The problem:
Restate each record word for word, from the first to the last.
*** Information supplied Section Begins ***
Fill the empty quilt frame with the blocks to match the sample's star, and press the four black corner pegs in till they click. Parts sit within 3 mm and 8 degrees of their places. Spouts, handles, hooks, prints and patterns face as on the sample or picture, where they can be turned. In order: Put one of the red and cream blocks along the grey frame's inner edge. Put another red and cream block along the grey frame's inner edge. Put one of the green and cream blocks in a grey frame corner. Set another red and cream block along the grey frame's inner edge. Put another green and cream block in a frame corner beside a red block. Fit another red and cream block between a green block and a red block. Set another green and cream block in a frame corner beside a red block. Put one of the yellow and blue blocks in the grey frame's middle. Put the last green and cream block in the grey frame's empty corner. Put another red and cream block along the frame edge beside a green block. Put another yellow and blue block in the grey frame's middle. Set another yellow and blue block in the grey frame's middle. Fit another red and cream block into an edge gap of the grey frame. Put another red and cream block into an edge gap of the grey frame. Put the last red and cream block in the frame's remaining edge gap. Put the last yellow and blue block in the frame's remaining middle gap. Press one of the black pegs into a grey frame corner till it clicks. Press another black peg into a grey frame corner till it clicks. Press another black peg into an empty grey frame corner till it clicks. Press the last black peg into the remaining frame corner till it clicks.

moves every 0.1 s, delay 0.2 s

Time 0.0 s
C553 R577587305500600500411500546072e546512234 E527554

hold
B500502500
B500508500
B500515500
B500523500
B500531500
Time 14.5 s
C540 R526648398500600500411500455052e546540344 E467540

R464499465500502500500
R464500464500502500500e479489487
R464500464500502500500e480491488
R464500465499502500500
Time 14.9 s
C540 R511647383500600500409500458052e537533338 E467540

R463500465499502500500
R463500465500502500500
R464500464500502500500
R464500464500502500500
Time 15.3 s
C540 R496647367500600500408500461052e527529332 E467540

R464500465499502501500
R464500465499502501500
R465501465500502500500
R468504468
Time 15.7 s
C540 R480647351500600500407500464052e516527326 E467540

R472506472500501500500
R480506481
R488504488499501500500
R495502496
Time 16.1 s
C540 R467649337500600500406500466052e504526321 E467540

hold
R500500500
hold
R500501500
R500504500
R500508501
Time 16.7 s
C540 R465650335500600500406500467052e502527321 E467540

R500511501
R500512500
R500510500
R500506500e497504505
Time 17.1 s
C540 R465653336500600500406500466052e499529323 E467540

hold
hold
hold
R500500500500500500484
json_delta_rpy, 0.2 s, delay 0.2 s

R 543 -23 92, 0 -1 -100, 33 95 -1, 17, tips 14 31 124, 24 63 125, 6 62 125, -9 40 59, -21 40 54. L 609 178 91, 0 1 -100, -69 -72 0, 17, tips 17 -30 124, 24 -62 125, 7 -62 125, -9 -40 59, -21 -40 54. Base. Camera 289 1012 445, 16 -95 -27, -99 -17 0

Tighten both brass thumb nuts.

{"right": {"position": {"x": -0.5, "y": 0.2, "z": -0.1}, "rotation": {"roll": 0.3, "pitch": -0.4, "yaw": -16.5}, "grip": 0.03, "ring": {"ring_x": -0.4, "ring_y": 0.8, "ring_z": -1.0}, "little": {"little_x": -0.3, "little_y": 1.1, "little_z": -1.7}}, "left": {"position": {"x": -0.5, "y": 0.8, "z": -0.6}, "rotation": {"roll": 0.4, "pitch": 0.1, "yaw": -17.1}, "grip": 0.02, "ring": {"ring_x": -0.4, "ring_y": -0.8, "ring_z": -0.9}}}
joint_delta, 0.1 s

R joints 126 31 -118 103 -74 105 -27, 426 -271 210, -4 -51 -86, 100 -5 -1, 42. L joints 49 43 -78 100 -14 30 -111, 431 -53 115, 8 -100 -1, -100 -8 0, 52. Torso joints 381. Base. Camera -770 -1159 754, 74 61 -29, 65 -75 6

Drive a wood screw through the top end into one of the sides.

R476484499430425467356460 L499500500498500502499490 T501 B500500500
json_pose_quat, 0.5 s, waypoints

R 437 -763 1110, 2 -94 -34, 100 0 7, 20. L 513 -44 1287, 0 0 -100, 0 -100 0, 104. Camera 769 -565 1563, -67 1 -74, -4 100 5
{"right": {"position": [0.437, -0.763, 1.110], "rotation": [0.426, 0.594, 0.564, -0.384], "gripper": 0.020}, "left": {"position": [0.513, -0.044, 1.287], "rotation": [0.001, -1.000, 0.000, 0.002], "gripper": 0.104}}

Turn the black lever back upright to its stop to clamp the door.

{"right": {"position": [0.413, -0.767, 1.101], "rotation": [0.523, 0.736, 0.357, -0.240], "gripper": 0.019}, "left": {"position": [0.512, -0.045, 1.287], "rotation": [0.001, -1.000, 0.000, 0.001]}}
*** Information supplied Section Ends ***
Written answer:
Fill the empty quilt frame with the blocks to match the sample's star, and press the four black corner pegs in till they click. Parts sit within 3 mm and 8 degrees of their places. Spouts, handles, hooks, prints and patterns face as on the sample or picture, where they can be turned. In order: Put one of the red and cream blocks along the grey frame's inner edge. Put another red and cream block along the grey frame's inner edge. Put one of the green and cream blocks in a grey frame corner. Set another red and cream block along the grey frame's inner edge. Put another green and cream block in a frame corner beside a red block. Fit another red and cream block between a green block and a red block. Set another green and cream block in a frame corner beside a red block. Put one of the yellow and blue blocks in the grey frame's middle. Put the last green and cream block in the grey frame's empty corner. Put another red and cream block along the frame edge beside a green block. Put another yellow and blue block in the grey frame's middle. Set another yellow and blue block in the grey frame's middle. Fit another red and cream block into an edge gap of the grey frame. Put another red and cream block into an edge gap of the grey frame. Put the last red and cream block in the frame's remaining edge gap. Put the last yellow and blue block in the frame's remaining middle gap. Press one of the black pegs into a grey frame corner till it clicks. Press another black peg into a grey frame corner till it clicks. Press another black peg into an empty grey frame corner till it clicks. Press the last black peg into the remaining frame corner till it clicks.

moves every 0.1 s, delay 0.2 s

Time 0.0 s
C553 R577587305500600500411500546072e546512234 E527554

hold
B500502500
B500508500
B500515500
B500523500
B500531500
Time 14.5 s
C540 R526648398500600500411500455052e546540344 E467540

R464499465500502500500
R464500464500502500500e479489487
R464500464500502500500e480491488
R464500465499502500500
Time 14.9 s
C540 R511647383500600500409500458052e537533338 E467540

R463500465499502500500
R463500465500502500500
R464500464500502500500
R464500464500502500500
Time 15.3 s
C540 R496647367500600500408500461052e527529332 E467540

R464500465499502501500
R464500465499502501500
R465501465500502500500
R468504468
Time 15.7 s
C540 R480647351500600500407500464052e516527326 E467540

R472506472500501500500
R480506481
R488504488499501500500
R495502496
Time 16.1 s
C540 R467649337500600500406500466052e504526321 E467540

hold
R500500500
hold
R500501500
R500504500
R500508501
Time 16.7 s
C540 R465650335500600500406500467052e502527321 E467540

R500511501
R500512500
R500510500
R500506500e497504505
Time 17.1 s
C540 R465653336500600500406500466052e499529323 E467540

hold
hold
hold
R500500500500500500484
json_delta_rpy, 0.2 s, delay 0.2 s

R 543 -23 92, 0 -1 -100, 33 95 -1, 17, tips 14 31 124, 24 63 125, 6 62 125, -9 40 59, -21 40 54. L 609 178 91, 0 1 -100, -69 -72 0, 17, tips 17 -30 124, 24 -62 125, 7 -62 125, -9 -40 59, -21 -40 54. Base. Camera 289 1012 445, 16 -95 -27, -99 -17 0

Tighten both brass thumb nuts.

{"right": {"position": {"x": -0.5, "y": 0.2, "z": -0.1}, "rotation": {"roll": 0.3, "pitch": -0.4, "yaw": -16.5}, "grip": 0.03, "ring": {"ring_x": -0.4, "ring_y": 0.8, "ring_z": -1.0}, "little": {"little_x": -0.3, "little_y": 1.1, "little_z": -1.7}}, "left": {"position": {"x": -0.5, "y": 0.8, "z": -0.6}, "rotation": {"roll": 0.4, "pitch": 0.1, "yaw": -17.1}, "grip": 0.02, "ring": {"ring_x": -0.4, "ring_y": -0.8, "ring_z": -0.9}}}
joint_delta, 0.1 s

R joints 126 31 -118 103 -74 105 -27, 426 -271 210, -4 -51 -86, 100 -5 -1, 42. L joints 49 43 -78 100 -14 30 -111, 431 -53 115, 8 -100 -1, -100 -8 0, 52. Torso joints 381. Base. Camera -770 -1159 754, 74 61 -29, 65 -75 6

Drive a wood screw through the top end into one of the sides.

R476484499430425467356460 L499500500498500502499490 T501 B500500500
json_pose_quat, 0.5 s, waypoints

R 437 -763 1110, 2 -94 -34, 100 0 7, 20. L 513 -44 1287, 0 0 -100, 0 -100 0, 104. Camera 769 -565 1563, -67 1 -74, -4 100 5
{"right": {"position": [0.437, -0.763, 1.110], "rotation": [0.426, 0.594, 0.564, -0.384], "gripper": 0.020}, "left": {"position": [0.513, -0.044, 1.287], "rotation": [0.001, -1.000, 0.000, 0.002], "gripper": 0.104}}

Turn the black lever back upright to its stop to clamp the door.

{"right": {"position": [0.413, -0.767, 1.101], "rotation": [0.523, 0.736, 0.357, -0.240], "gripper": 0.019}, "left": {"position": [0.512, -0.045, 1.287], "rotation": [0.001, -1.000, 0.000, 0.001]}}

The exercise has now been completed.